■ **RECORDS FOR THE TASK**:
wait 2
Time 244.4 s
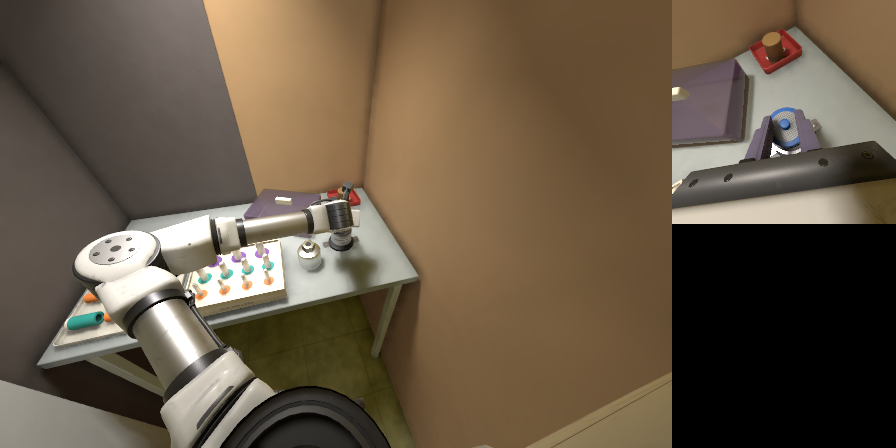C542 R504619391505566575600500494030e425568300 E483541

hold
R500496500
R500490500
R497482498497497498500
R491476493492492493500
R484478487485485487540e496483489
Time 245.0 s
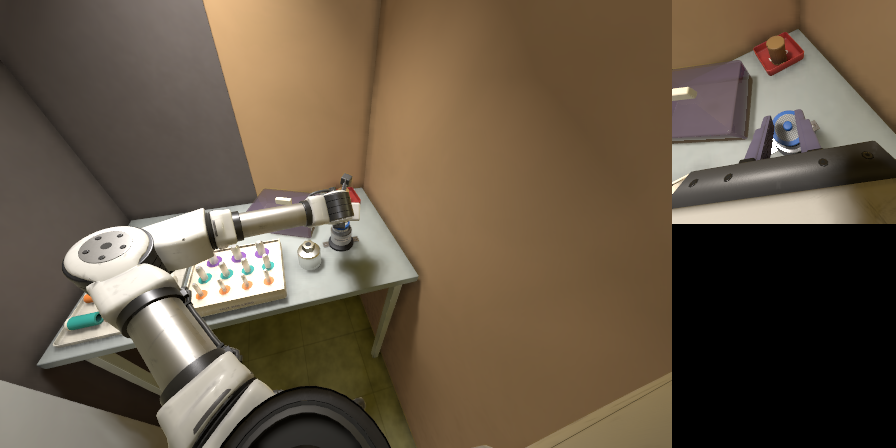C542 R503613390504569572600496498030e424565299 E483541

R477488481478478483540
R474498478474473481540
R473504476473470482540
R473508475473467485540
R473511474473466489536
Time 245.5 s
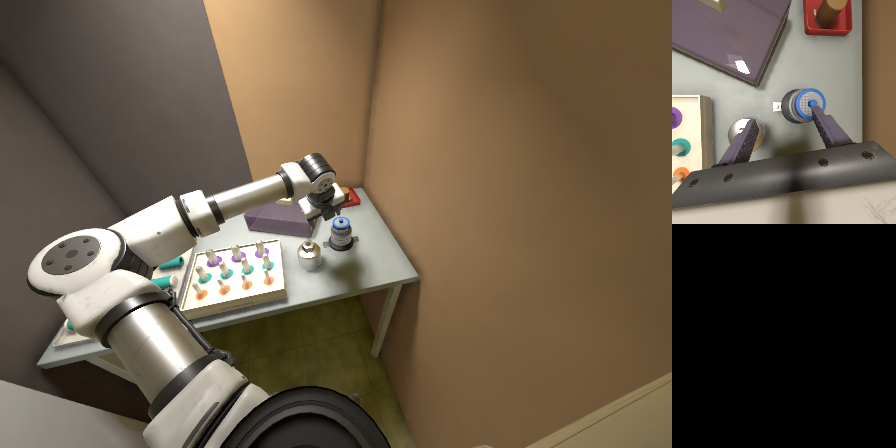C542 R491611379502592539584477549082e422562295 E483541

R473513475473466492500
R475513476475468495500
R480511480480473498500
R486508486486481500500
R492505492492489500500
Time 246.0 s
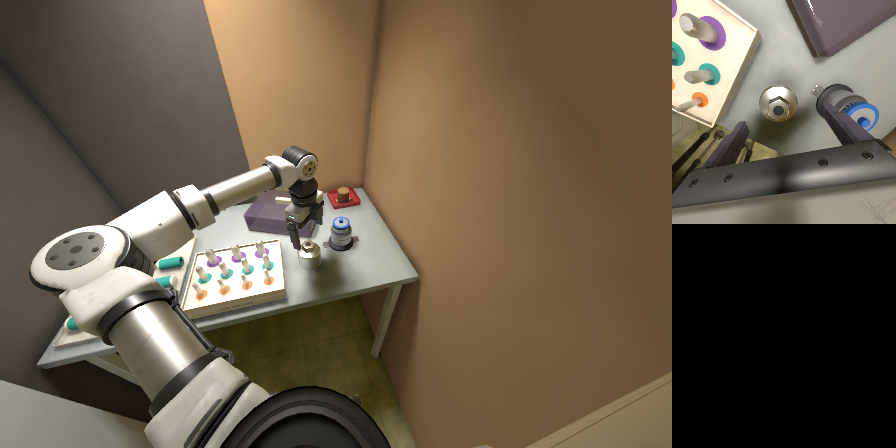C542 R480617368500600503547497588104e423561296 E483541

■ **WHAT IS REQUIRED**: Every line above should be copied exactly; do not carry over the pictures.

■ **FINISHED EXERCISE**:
wait 2
Time 244.4 s
C542 R504619391505566575600500494030e425568300 E483541

hold
R500496500
R500490500
R497482498497497498500
R491476493492492493500
R484478487485485487540e496483489
Time 245.0 s
C542 R503613390504569572600496498030e424565299 E483541

R477488481478478483540
R474498478474473481540
R473504476473470482540
R473508475473467485540
R473511474473466489536
Time 245.5 s
C542 R491611379502592539584477549082e422562295 E483541

R473513475473466492500
R475513476475468495500
R480511480480473498500
R486508486486481500500
R492505492492489500500
Time 246.0 s
C542 R480617368500600503547497588104e423561296 E483541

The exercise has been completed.